Operational Analytics

Overview​

Operational analytics combines transactional processing with real-time analytical capabilities. This use case focuses on maintaining a columnstore copy of your rowstore table that remains relatively up-to-date for analytical queries.

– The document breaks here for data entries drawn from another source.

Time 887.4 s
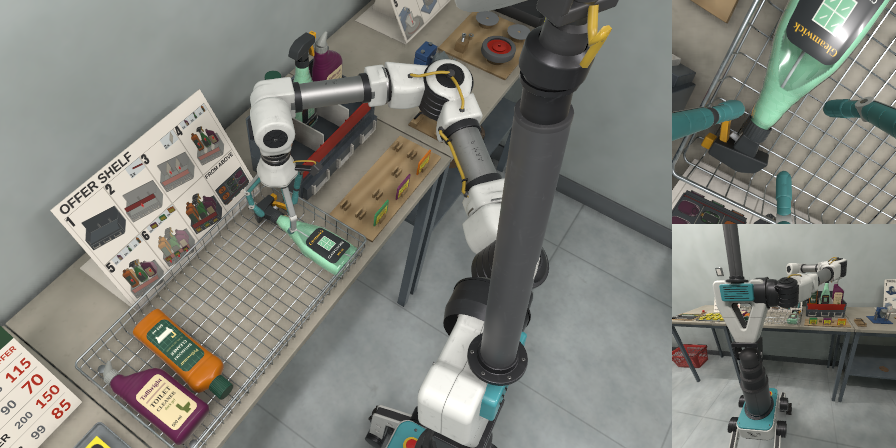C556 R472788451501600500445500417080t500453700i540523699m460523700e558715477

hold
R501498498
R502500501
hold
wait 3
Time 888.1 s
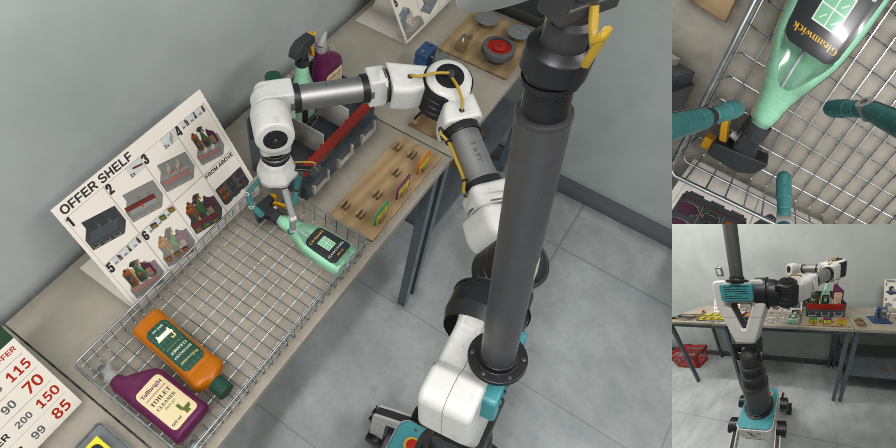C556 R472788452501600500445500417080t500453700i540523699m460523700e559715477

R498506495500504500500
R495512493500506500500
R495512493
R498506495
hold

Note: pg_mooncake v0.1 is not fully optimized for real-time operational analytics. This capability will be significantly enhanced in v0.2. The approach described below provides a workable solution for v0.1.

Implementation Pattern​

To achieve near real-time analytics with pg_mooncake v0.1, you can implement the following pattern:

1. Create a Staging Table​

First, create an intermediate rowstore table that will temporarily hold new data:

-- Create a staging table with the same schema as your source table
CREATE TABLE orders_staging (
order_id INT,
customer_id INT,
product_id INT,
quantity INT,
unit_price DECIMAL(10,2),
order_date TIMESTAMP,
-- Add any other columns from your source table
PRIMARY KEY (order_id)
);

2. Set Up a Trigger on the Source Table​

Create a trigger that captures changes to your source table and copies them to the staging table:

CREATE OR REPLACE FUNCTION copy_to_staging()
RETURNS TRIGGER AS $$
BEGIN
-- Insert the new row into the staging table
INSERT INTO orders_staging VALUES (NEW.*)
ON CONFLICT (order_id) DO UPDATE
SET
customer_id = EXCLUDED.customer_id,
product_id = EXCLUDED.product_id,
quantity = EXCLUDED.quantity,
unit_price = EXCLUDED.unit_price,
order_date = EXCLUDED.order_date;
RETURN NEW;
END;
$$ LANGUAGE plpgsql;

CREATE TRIGGER orders_to_staging
AFTER INSERT OR UPDATE ON orders
FOR EACH ROW
EXECUTE FUNCTION copy_to_staging();

3. Create the Columnstore Table​

CREATE TABLE orders_analytics (
order_id INT,
customer_id INT,
product_id INT,
quantity INT,
unit_price DECIMAL(10,2),
order_date TIMESTAMP,
-- Add any other columns from your source table
last_updated TIMESTAMP
) USING columnstore;

4. Set Up a Periodic Sync Job​

Create a function to sync data from the staging table to the columnstore table:

CREATE OR REPLACE FUNCTION sync_to_columnstore()
RETURNS void AS $$
DECLARE
sync_count INT;
BEGIN
-- Insert new records from staging into columnstore
INSERT INTO orders_analytics
SELECT
s.*,
NOW() AS last_updated
FROM
orders_staging s
LEFT JOIN orders_analytics c ON s.order_id = c.order_id
WHERE
c.order_id IS NULL;

-- Get count of synced records
GET DIAGNOSTICS sync_count = ROW_COUNT;

-- Log the sync operation
RAISE NOTICE 'Synced % new records to columnstore', sync_count;

-- Clear the staging table after successful sync
TRUNCATE orders_staging;

-- Optional: Run a vacuum operation to optimize storage
-- VACUUM orders_analytics;

RETURN;
END;
$$ LANGUAGE plpgsql;

5. Schedule the Sync Job​

Use pg_cron to run the sync job at your desired frequency:

-- Install pg_cron if not already installed
CREATE EXTENSION IF NOT EXISTS pg_cron;

-- Schedule the sync job to run every minute
SELECT cron.schedule('sync-to-columnstore', '* * * * *', 'SELECT sync_to_columnstore()');

Considerations and Limitations​

  • Append-Only Operations: This approach works best for append-only workloads where you're primarily inserting new data rather than updating existing records.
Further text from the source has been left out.